Researchers Find Out Cellular Structure that May Play Critical Role in COVID-19 Replication

Sunday, August 9, 2020 - 08:32
covid-19

Scientists from from the Leibnitz Institute of Experimental Virology in Germany have identified a structure in host cells which the novel coronavirus likely uses to synthesize components that will be assembled into fully infectious viruses.

The study, published in the journal Science Advances, uncovers a coronavirus-specific structure in cells, which may act as a target for much-needed antiviral strategies against this family of viruses, DH reports.

According to the scientists, coronaviruses replicate their large genomes in the host cell's cytosol -- the jelly-like material in which the components of the cell are suspended.
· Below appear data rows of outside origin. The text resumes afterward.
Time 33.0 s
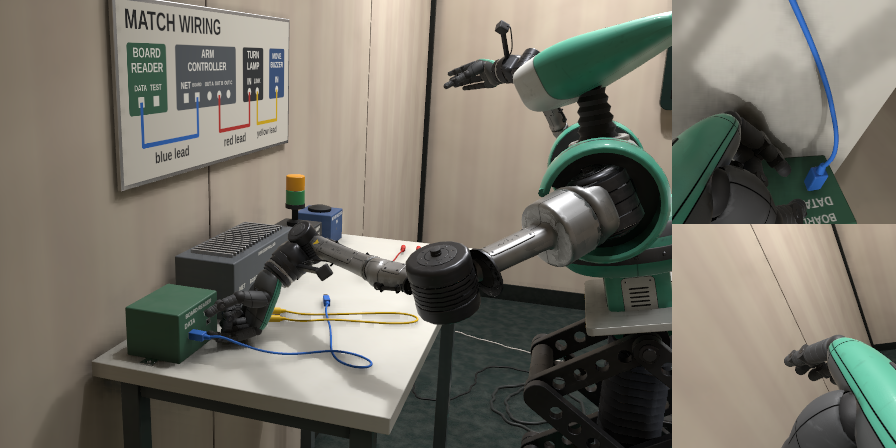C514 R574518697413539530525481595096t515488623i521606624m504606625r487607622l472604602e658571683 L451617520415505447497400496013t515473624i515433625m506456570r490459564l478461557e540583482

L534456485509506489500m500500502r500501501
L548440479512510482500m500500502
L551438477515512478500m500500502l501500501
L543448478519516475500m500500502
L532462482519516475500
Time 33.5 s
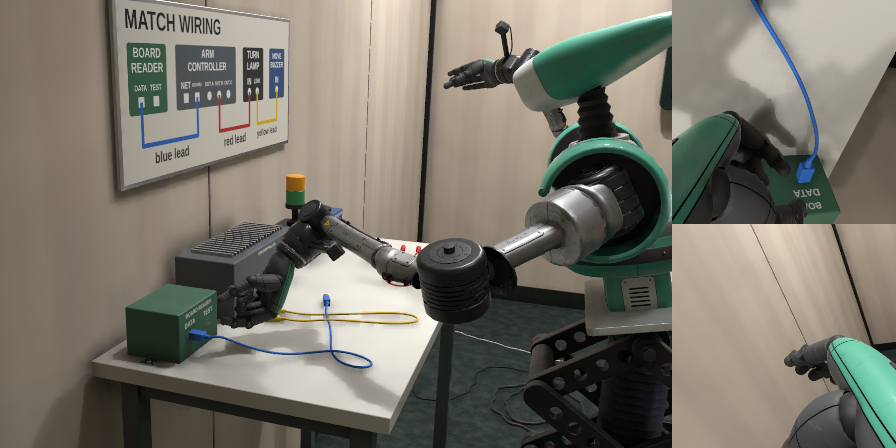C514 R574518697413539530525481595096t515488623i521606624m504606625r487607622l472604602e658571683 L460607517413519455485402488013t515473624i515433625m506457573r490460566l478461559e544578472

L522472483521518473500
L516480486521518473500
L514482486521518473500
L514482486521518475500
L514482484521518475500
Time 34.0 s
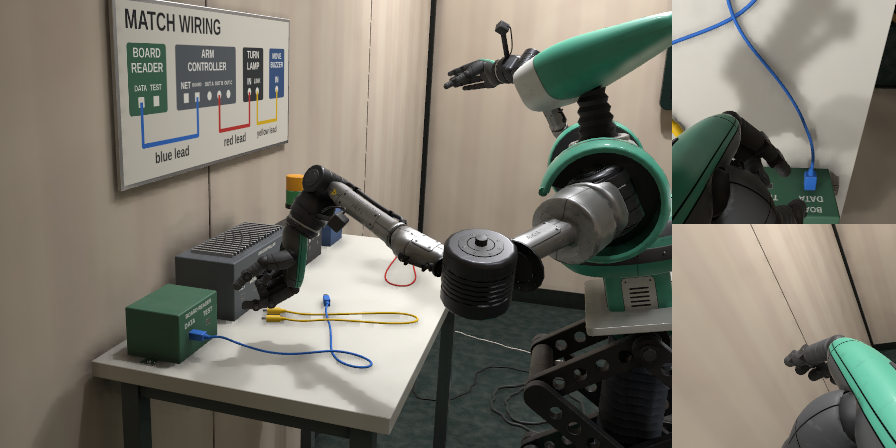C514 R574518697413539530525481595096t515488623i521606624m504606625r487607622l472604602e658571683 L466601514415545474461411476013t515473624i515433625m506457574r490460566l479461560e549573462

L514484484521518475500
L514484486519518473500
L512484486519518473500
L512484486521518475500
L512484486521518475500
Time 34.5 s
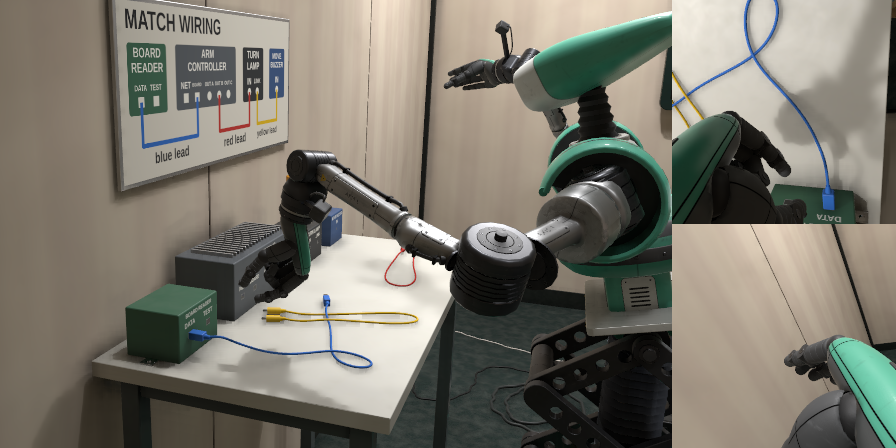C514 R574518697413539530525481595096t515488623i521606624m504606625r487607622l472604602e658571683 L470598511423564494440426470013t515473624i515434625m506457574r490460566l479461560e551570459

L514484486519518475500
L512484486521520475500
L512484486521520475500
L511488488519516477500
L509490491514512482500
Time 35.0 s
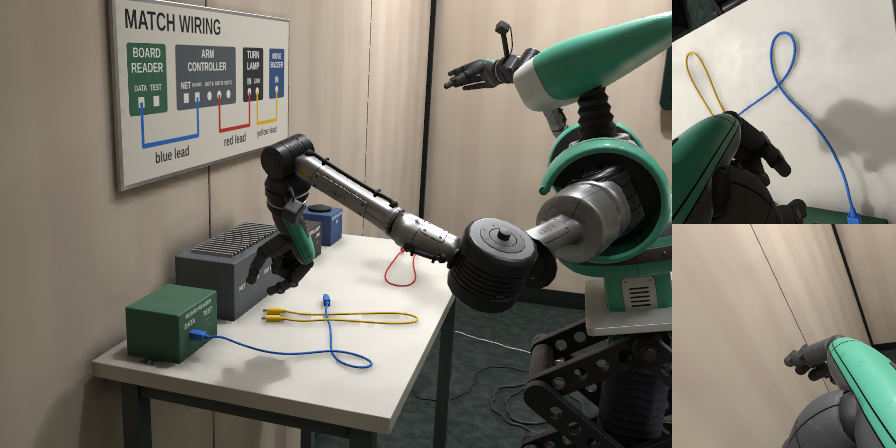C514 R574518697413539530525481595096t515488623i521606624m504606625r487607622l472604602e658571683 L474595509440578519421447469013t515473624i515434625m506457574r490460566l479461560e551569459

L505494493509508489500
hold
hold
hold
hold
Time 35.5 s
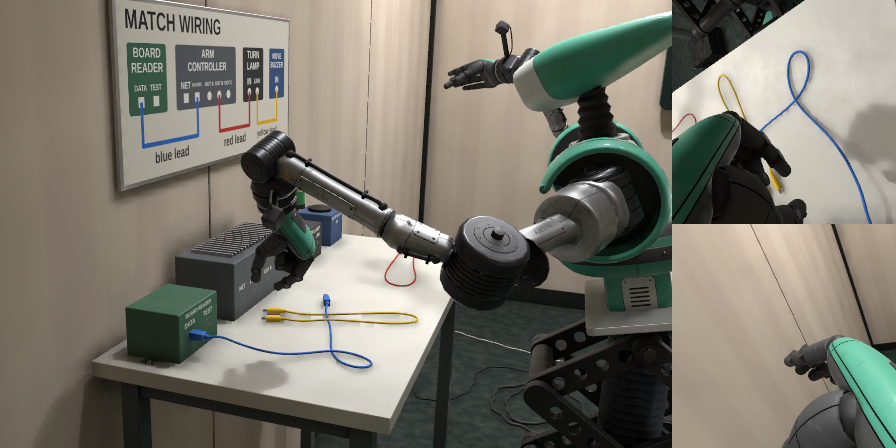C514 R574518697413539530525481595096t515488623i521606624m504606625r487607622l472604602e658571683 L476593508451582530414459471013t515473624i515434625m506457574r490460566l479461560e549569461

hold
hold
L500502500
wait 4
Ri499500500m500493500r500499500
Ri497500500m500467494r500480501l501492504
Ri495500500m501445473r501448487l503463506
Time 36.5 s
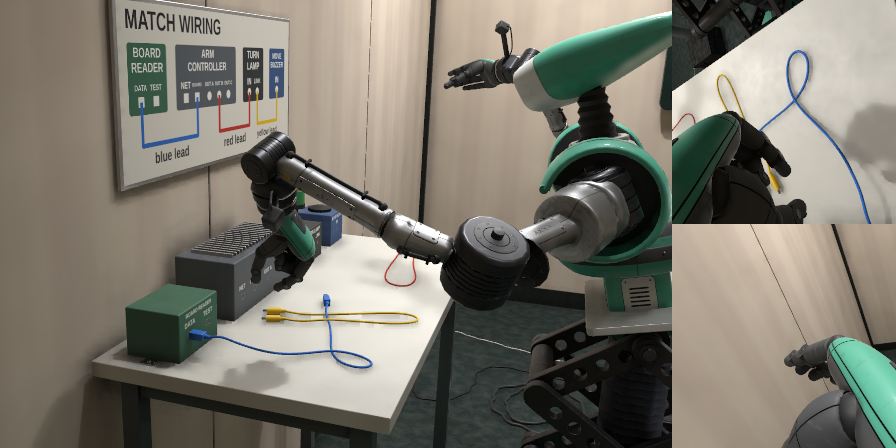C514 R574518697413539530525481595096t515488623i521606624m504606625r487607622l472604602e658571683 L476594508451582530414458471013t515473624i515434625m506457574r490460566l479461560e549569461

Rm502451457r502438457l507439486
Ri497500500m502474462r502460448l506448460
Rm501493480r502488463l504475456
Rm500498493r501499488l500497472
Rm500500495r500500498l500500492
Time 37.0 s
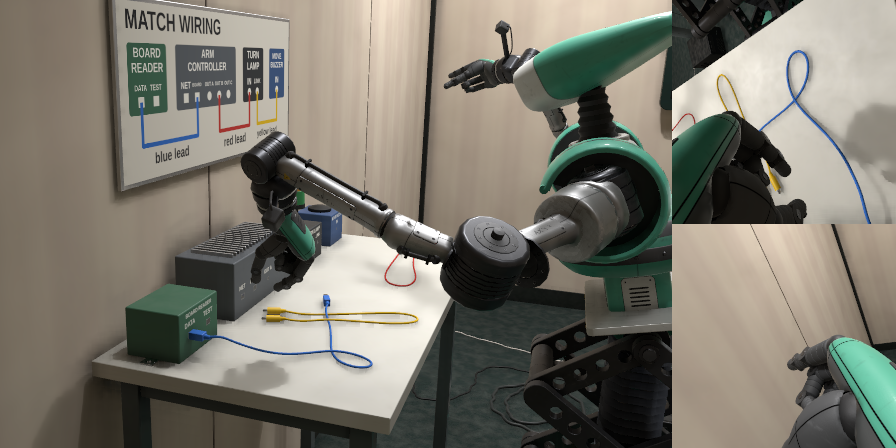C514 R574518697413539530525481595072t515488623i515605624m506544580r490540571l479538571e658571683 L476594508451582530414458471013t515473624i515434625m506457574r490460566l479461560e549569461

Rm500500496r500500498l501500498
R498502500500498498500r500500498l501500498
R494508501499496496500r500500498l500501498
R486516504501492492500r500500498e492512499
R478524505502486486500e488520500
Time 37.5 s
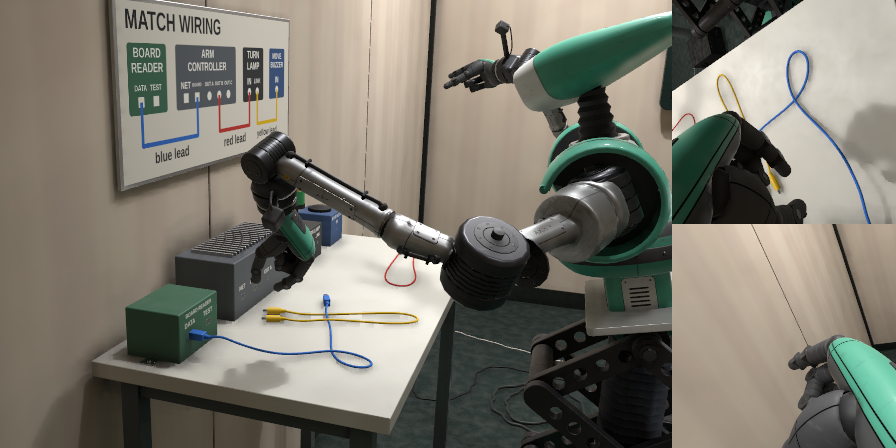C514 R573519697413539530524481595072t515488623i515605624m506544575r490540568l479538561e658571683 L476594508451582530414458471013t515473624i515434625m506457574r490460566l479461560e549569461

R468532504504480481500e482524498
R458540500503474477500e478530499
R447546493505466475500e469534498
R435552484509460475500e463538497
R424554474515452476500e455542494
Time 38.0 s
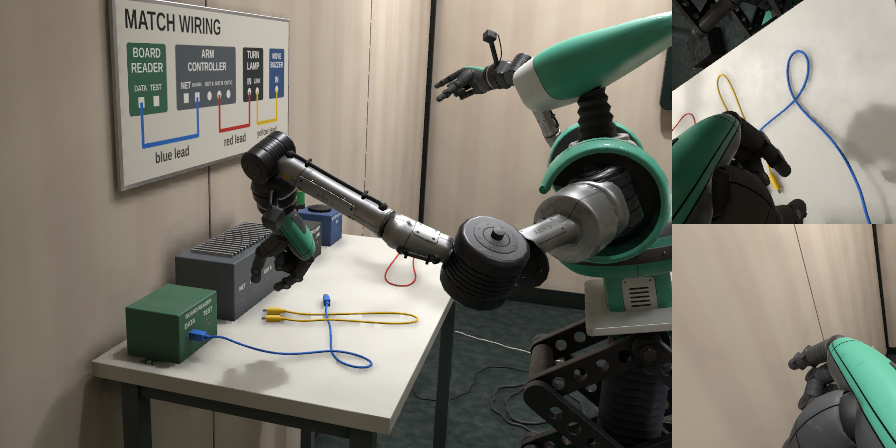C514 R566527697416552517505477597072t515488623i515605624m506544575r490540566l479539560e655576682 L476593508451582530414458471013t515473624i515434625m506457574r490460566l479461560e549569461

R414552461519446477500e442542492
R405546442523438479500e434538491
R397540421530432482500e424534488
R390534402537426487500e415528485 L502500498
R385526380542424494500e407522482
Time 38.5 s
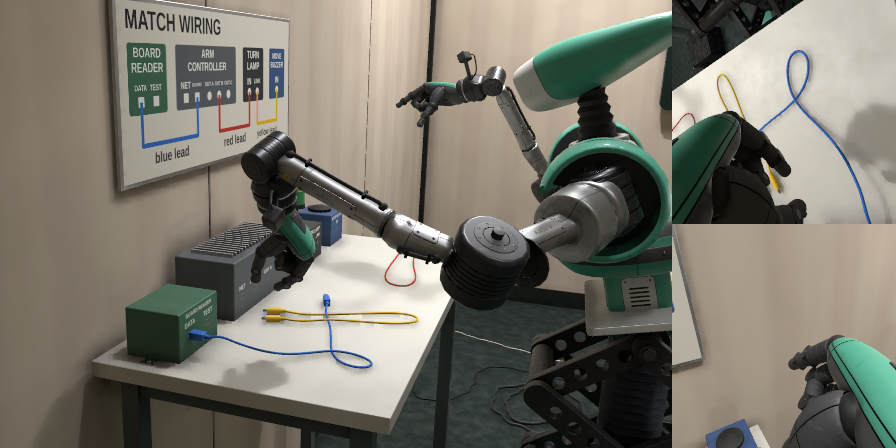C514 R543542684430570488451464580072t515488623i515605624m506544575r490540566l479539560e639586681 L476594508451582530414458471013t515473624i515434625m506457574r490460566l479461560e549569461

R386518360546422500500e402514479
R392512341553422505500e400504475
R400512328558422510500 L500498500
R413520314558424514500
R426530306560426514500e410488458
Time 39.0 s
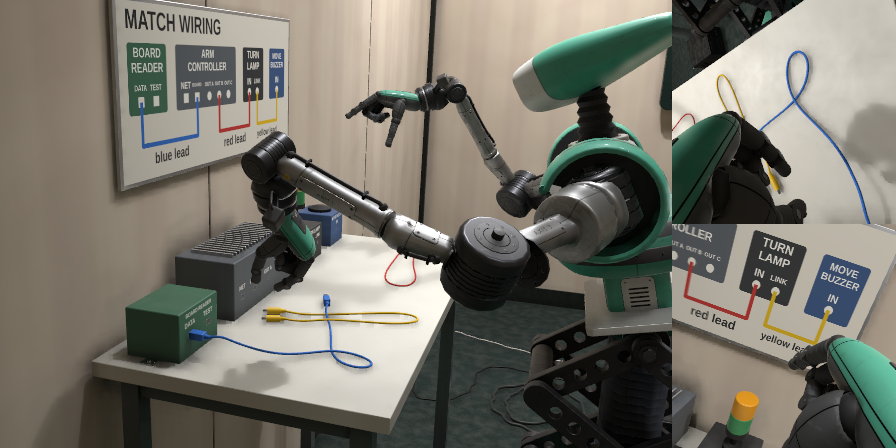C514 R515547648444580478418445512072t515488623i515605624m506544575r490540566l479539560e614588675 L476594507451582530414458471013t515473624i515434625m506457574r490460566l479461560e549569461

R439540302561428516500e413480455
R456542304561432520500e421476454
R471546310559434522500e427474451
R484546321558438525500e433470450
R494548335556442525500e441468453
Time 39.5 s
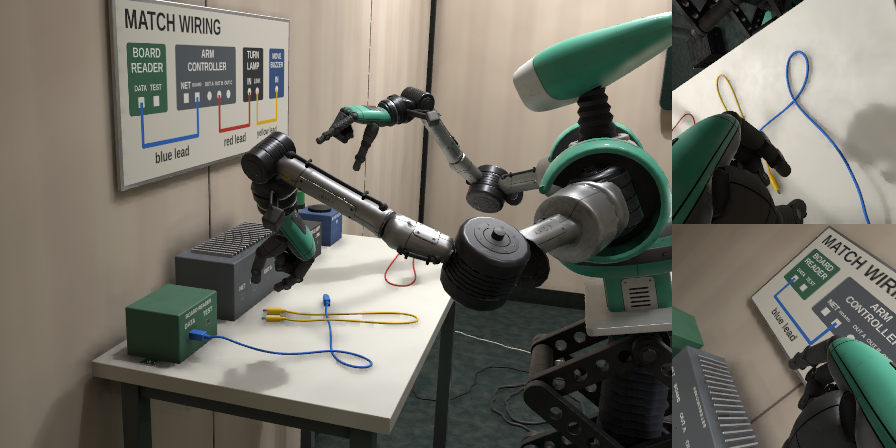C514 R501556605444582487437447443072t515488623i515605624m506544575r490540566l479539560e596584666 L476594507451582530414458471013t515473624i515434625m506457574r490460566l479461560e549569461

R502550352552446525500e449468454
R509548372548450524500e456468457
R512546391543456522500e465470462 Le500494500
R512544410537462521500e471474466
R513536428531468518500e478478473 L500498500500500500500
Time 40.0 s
They said the viruses replicate by transforming host cell membranes into peculiar double-membrane vesicle (DMV) structures.

In the current study, they noted that the newly made viral genetic material, its RNA molecule, needs to be exported from these DMVs to the cytoplasm to be packaged into complete, infectious forms of the virus.

Seeking to understand how viral RNA is exported from sealed DMVs, the scientists, Georg Wolff and his colleagues, used a powerful microscopy technique called electron tomography to visualize the middle stage of infection of a cell by mouse hepatitis coronavirus.

They said this virus was used instead of the novel coronavirus SARS-CoV-2 due to biosafety constraints for such electron microscopy studies.

The scientists identified a coronavirus-specific crown-shaped structure, a molecular pore spanning the two DMV membranes, which likely plays a role during RNA release from the compartment.

Then using pre-fixed samples of SARS-CoV-2-infected cells, they showed that the structure is also present in SARS-CoV-2-induced DMVs.

According to the researchers, this structure may be a generic complex with a pivotal role in the coronavirus replication cycle, facilitating the export of newly synthesized viral RNA from the DMVs to the cytosol.

"Although the exact mode of function of this molecular pore remains to be elucidated, it may offer a general coronavirus-specific drug target," the scientists noted.